Chilling letter writer jailed

A pervert jailed again yesterday for having negatives of naked young boys, and also for breach of the peace, was arrested after he wrote a menacing letter saying he could understand what made Dunblane killer Thomas Hamilton snap.

David Porter, 41, of Wateryettes Drive, Kilmacolm, Renfrewshire, a former Boys’ Brigade officer, was sentenced to 15 months at Paisley Sheriff Court yesterday.

Sheriff Ronald Smith told him: ”This is the most bizarre behaviour I have ever come across.”

In 1995 Porter was jailed for three months for taking pictures of schoolboys in the nude and showing them pornographic magazines, but he was shown pastoral concern by his minister, the Rev Georgina Baxendale, after his release.

Porter had asked the minister to conduct his wedding ceremony after his engagement. When she snubbed him, he wrote her the letter saying he could understand what made Thomas Hamilton snap.

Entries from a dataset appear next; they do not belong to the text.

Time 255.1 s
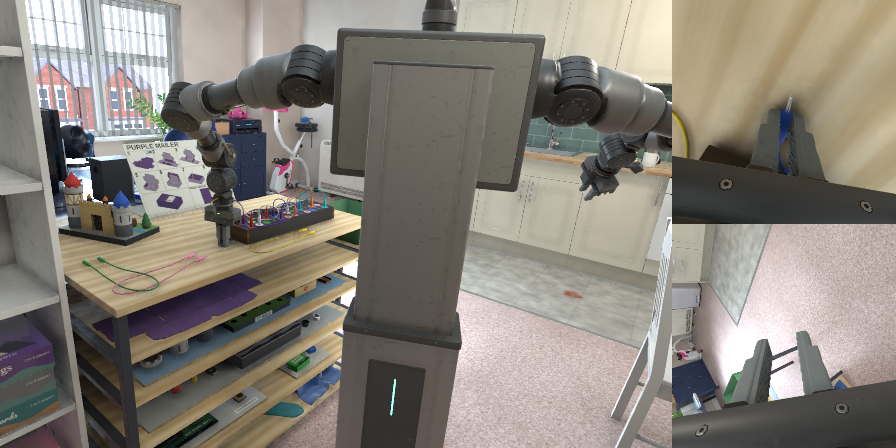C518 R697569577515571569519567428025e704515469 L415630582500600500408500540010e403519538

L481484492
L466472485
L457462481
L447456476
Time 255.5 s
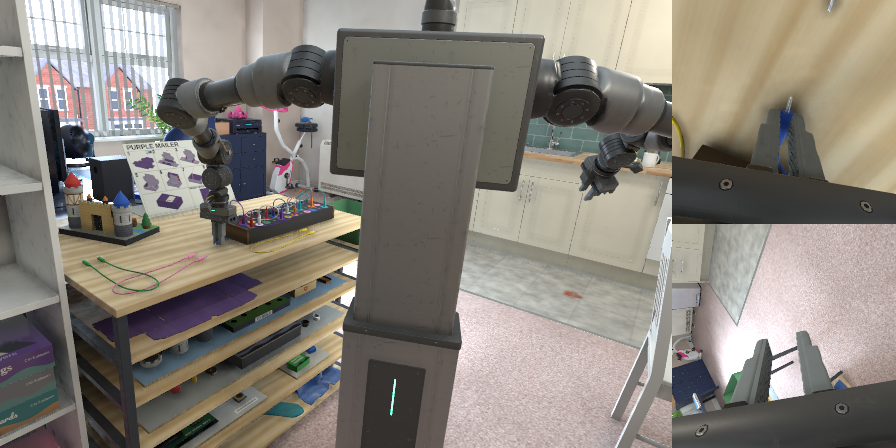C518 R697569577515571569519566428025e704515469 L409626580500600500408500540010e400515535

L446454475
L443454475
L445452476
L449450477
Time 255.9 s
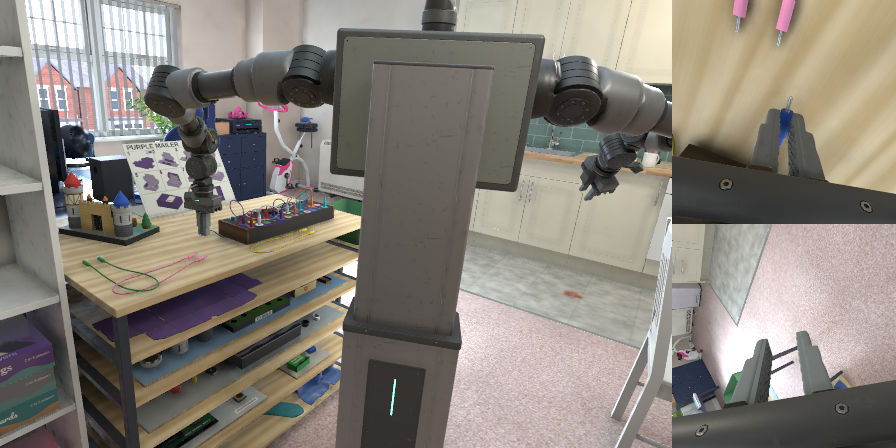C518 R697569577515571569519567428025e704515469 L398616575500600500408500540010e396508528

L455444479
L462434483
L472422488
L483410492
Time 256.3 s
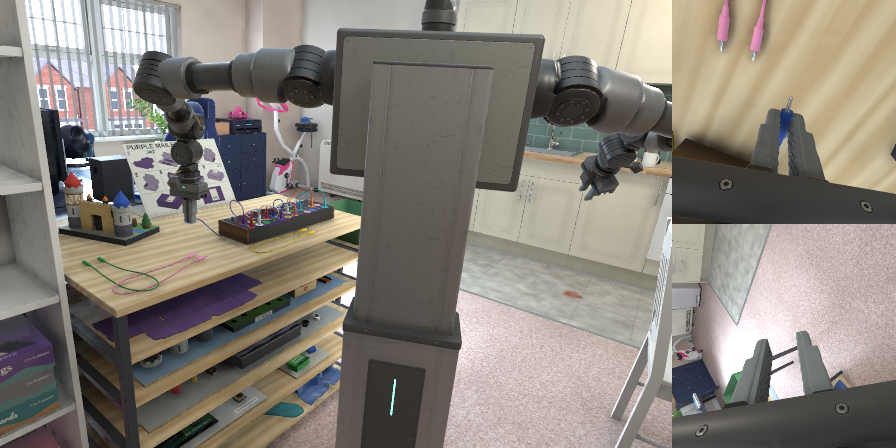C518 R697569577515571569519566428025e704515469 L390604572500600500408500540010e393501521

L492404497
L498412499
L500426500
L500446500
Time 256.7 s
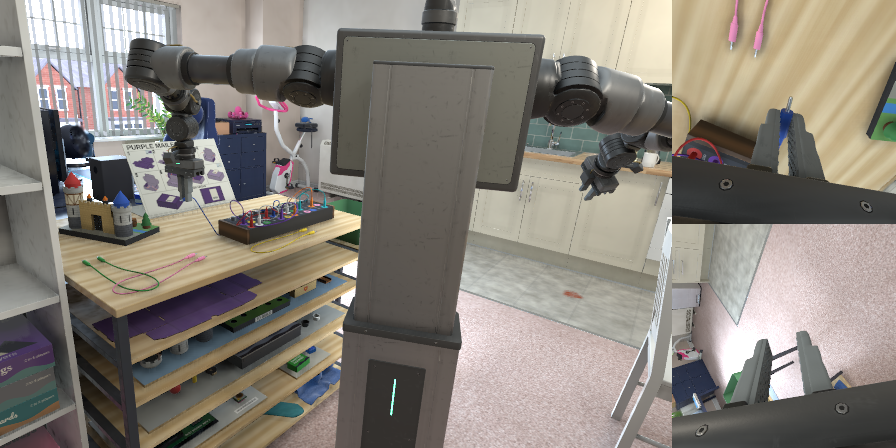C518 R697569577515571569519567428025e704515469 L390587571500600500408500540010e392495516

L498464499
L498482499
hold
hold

He said he woke up each morning knowing that he came close to ”doing something similar” and said he kept wondering who or what pushed Hamilton over the edge.

The minister was so concerned she called in police.

Depute fiscal Catherine White said Porter had served as an officer with the Boys’ Brigade from the early 1980s until leaving amid ”allegations of misbehaviour” in 1990. He formed his own boys’ club, taking youngsters on overnight and weekend camps.

It was during those outward bound expeditions that he photographed some 15 of the boys in the nude, she said.

After Mrs Baxendale contacted police, detectives went to his home to examine his typewriter. They discovered films and negatives of naked young boys.

Ms White said: ”The boys involved were informed by him that in order to get access to alcohol and pornographic videos they would have to have photos taken of them in the nude.

”The pictures were to be kept by Mr Porter on the understanding that if anyone told of his activities, they would be posted on a school notice board or passed around among other pupils.”

Defence counsel Graham Robertson said Porter had been shocked to find there were fresh charges levelled against him for almost identical offences. He claimed Porter had decided to hold photographs of the boys to threaten them about their behaviour. It was his intention to hand the pictures back to those involved when they reached 18.

He said that after Porter’s earlier conviction, he became socially isolated but was heartened when Mrs Baxendale had been prepared to show concern for him.

When she refused to conduct his wedding ceremony, he felt he had been let down and was ”deflated in the extreme”.

”She was pleased to learn he was to be married but not prepared to marry him,” he said.

He said references to Dunblane were made because Porter felt completely isolated.

Porter admitted conducting himself in a shamelessly indecent manner between October 1983 and December 1994 by photographing and retaining negatives of young men and boys and permitting them to view magazines and videos of a sexually explicit nature.

He also pled guilty to committing a breach of the peace by conducting himself in a disorderly manner on March 1 and October 31 last year at The Manse, Main Street, Houston.

The court had earlier heard how he wrote two letters to his minister, the first in March last year.

In it, he claimed a sermon she had preached had sickened and upset him.

Condemning her, he said: ”You talked of forgiveness, but what you forgot to add was ‘as long as you are not David Porter’.

”If my own minister can’t forgive me for the trouble I’ve caused, what hope do I have of anyone else forgiving me? . . . you nearly succeeded in breaking me.

”If you are not prepared to officiate at my marriage, will you have the courtesy not to attend my death if it happens at your time at Houston? I would hate you to have to choke saying good things about me.”

In a second hate letter, referring back to the first, he recounted how the Dunblane shooting had happened shortly afterwards and said: ”Do you know what it is like to be the only person in the world who can feel sympathy for Tommy Hamilton? I feel that I can understand what he was feeling. You will never know how close you came to reading different headlines.”

Porter said that after his first conviction there were comparisons made between Hamilton and him and added: ”Maybe they were right. Maybe I am like him, I don’t know.

”What I do know is that I needed someone to talk to; someone that knew what I’d done. . . Oh how much I needed you then.

”I wake up each morning knowing that I was so close to doing something similar and feeling scared that one day I could.

”I keep thinking about him and you and wondering who pushed him over the edge.

”What I’ve done will never leave me, it’s in my thoughts every minute of the hour of every day. Only now, it shares my thoughts with Dunblane.

”. . .This letter is to let you know that as a minister, your actions can cause a lot more damage than you think. Maybe it was a minister that broke Tommy Hamilton. We’ll never know.

”I hope that if you ever face a similar situation again, you won’t let your personal feelings get confused with your duties as a minister.”